Bunwaree enquête sur la fuite de l'Employment Rights Bill

Le ministre du Travail et des Relations industrielles, Vasant Bunwaree, n'était pas content du tout dimanche dernier. En effet, Week-End avait gâché son plaisir en publiant en exclusivité et en primeur de larges extraits de l'Employment Rights Bill, qui viendra remplacer le Labour Act. Très tôt lundi matin, il a convoqué ses plus proches collaborateurs au ministère en vue de tenter d'identifier l'auteur de cette fuite. Mais en vain. Il devait même soulever la question lors de la réunion ministérielle de l'après-midi consacrée à ce même projet de loi. Il devait tempêter à l'effet que six mois d'efforts pour éviter des fuites n'ont pas eu les effets escomptés à la veille d'une présentation en grande pompe de ces nouvelles dispositions de la loi-cadre du monde du travail.

Dénonciations à la MPA

Des lettres de dénonciations circulent à la Mauritius Ports Authority. Pour ce qui semble être le début d'une longue, il y a l'affaire du tanker Galileo, transportant 35 000 tonnes de produits pétroliers, qui a été admis dans notre port alors qu'il est interdit ailleurs en raison des risques que cela comporte. Mais aussi celle de la commission d'enquête sur le déversement d'hydrocarbures dans le port en début d'année, ce qui avait causé une pollution jusqu'à la marina du Caudan. Il est allégué que l'enquête a été étouffée parce qu'un responsable d'une unité du port, incriminé, serait le proche parent d'un ministre travailliste et que son frère serait aussi le conseiller d'un autre membre du gouvernement. Les deux dossiers devraient être soumis à l'ICAC pour enquête.

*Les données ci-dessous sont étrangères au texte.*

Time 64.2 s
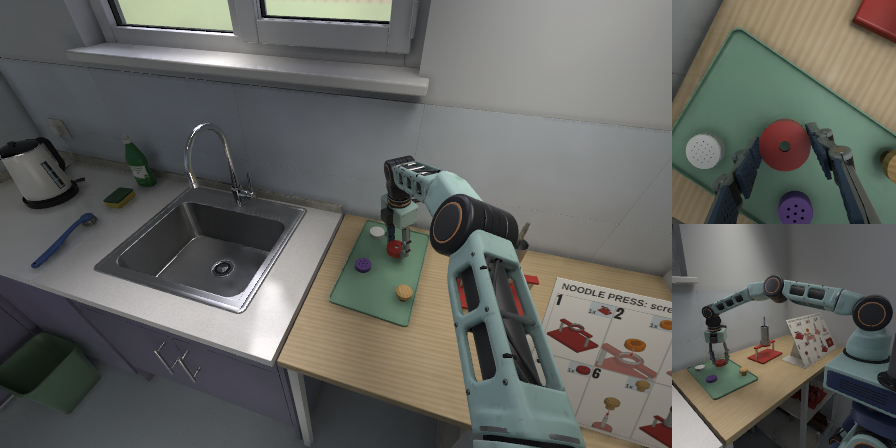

Bourse obtenue on "false pretence"

C'est le "talk of the campus". Le fils d'une personnalité politique aurait bénéficié d'une bourse d'études de quatre ans dans une importante université de la Grande-Bretagne après que son père a fait valoir qu'il était dans l'impossibilité de payer les cours étant donné son statut de unemployed. Or, consultant à cette période et rémunéré en devises, il était conseiller de plusieurs compagnies tant locales qu'étrangères. Tous les moyens sont bons…


Bob Choolhun destitué

Élection, demain, du nouveau président de Moka/Flacq

Le conseil de district de Moka/Flacq va s'élire un nouveau président demain, après la destitution, lundi dernier, du président élu le 2 juillet, Bob Choolhun. C'est vraisemblablement sur Tapeshwarsing Bissoondoyal que devrait porter le choix de la majorité des conseillers.

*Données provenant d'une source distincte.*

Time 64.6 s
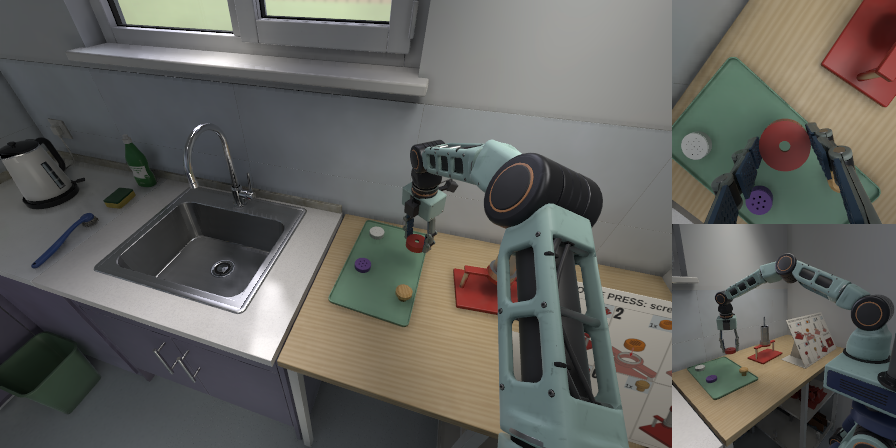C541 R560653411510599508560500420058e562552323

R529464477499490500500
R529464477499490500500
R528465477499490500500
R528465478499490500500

Après le rejet, lundi matin, par la juge Mme Saheda Peeroo de sa demande d'injonction contre la tenue d'une réunion spéciale du conseil le même jour en vue de débattre d'une motion de blâme contre sa personne, M. Choolhun a été destitué par une majorité de 27 contre 8.

Élu le 2 juillet par 21 voix contre 14, contre la volonté des dirigeants de l'Alliance gouvernementale, Bob Choolhun a résisté à l'épreuve d'une première motion de blâme le 17 juillet dernier, l'auteur de la motion, Sonalall Seeburrun, choisissant de ne pas soutenir sa démarche à la dernière minute.

Il restait à savoir si une nouvelle motion de blâme contre le président pouvait être inscrite à l'ordre du jour avant une période de six mois. C'est ce sur quoi la cour suprême a tranché lundi, en validant la tenue, le même jour, d'une réunion spéciale du conseil pour débattre d'une nouvelle motion de blâme contre le président, inscrite à l'initiative de sept conseillers.

Cette "affaire Choolhun" a, on le sait, pris une certaine connotation avec des organisations Rajput criant à la victimisation d'un des leurs. Reste à savoir si le nouveau président qui sera élu pourra travailler dans la sérénité, et quelle sera, à l'avenir, l'incidence de cette affaire sur le jeu politique à l'est mais aussi au plan national.